The problem is apparently related to the BIOS.
I have no idea how it could be fixed in the kernel. Perheps s2ram might help
(see Bug #7225).
Bah. How did you know? Is there an easy test to tell that you've got a bad BIOS? How does Windows 98 work around it (or is it that the BIOS just does something different when it spots the Windows 98 OS?).
I'm sceptical that I will be able to get s2ram to work around the problem as I have already tried all the suggestions on http://people.freedesktop.org/~hughsient/quirk/quirk-suspend-advanced.html (which seems like s2ram but with more complexity) as mentioned in https://bugs.launchpad.net/ubuntu/+source/linux/+bug/86099 .
(In reply to comment #7)
> Bah. How did you know? Is there an easy test to tell that you've got a bad
In some cases it is. You can use acpidump and analyse its output, for example, but that's tedious and does not always let you find anything. Also, I'm not telling the BIOS is buggy. Rather, it does something we don't know about and therefore we don't handle it.

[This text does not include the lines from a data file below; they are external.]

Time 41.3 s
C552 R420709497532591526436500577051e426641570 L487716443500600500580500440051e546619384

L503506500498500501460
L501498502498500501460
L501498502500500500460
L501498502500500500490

> How does Windows 98 work around it (or is it that the BIOS just does
> something different when it spots the Windows 98 OS?).
It is possible.
> I'm sceptical that I will be able to get s2ram to work around the problem
> as I have already tried all the suggestions on
> (which seems like s2ram but with more complexity) as mentioned in
> https://bugs.launchpad.net/ubuntu/+source/linux/+bug/86099 .

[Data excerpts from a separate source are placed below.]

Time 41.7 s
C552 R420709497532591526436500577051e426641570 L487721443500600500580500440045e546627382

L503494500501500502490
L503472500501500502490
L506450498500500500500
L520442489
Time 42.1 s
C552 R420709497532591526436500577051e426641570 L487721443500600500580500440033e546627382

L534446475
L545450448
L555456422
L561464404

No, in fact s2ram allows you to run some additional quirks from the user land which help many systems (including mine) to actually suspend and resume.
(In reply to comment #8)
> No, in fact s2ram allows you to run some additional quirks from the user land
> which help many systems (including mine) to actually suspend and resume.

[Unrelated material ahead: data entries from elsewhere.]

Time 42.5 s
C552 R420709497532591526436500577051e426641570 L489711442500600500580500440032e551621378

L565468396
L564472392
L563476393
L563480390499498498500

You're right, s2ram does completely different things to the suggestions on the quirk-suspend page. So far I've tried the first three -a options on s2ram but it has made no difference. I'll report back when I have tried all the ones suggested on http://en.opensuse.org/S2ram (and with their -v variant).
I guess if none of those work then this will have to be resolved WONTFIX :(
None of the following s2ram options made a difference...
s2ram -f -a 1
s2ram -f -a 2
s2ram -f -a 3
s2ram -f -p -m
s2ram -f -p -s *
s2ram -f -m
s2ram -f -s
s2ram -f -p
s2ram -f -a 1 -m
s2ram -f -a 1 -s
s2ram -f -a 1 -v
s2ram -f -a 2 -v
s2ram -f -a 3 -v *
s2ram -f -p -m -v
s2ram -f -p -s -v
s2ram -f -m -v
s2ram -f -s -v
s2ram -f -p -v
s2ram -f -a 1 -m -v
s2ram -f -a 1 -s -v
You might also try booting with acpi_new_pts_ordering on the kernel command line. I doubt it will help, but well.
Which kernel (or git tree) is the option acpi_new_pts_ordering within?
It was in 2.6.25-rc up to 2.6.25-rc7. It was removed in -rc8 and the 2.6.24 suspend code ordering was restored, so you can just try the latest -git.
Same problem with a git 2.6.25-rc8 kernel.
What might not be obvious (unless you dig into the attachments) is that the machine seeing this problem has a VIA KT133 motherboard. After trawling bugzilla this issue might be related to bugs like bug #3691 or bug #3586 ...
My problem seems to be very similar to bug #3586 - commenting out
pushl $0 # Kill any dangerous flags
from line 52 of arch/x86/kernel/acpi/wakeup_32.S resumes all the way to the console.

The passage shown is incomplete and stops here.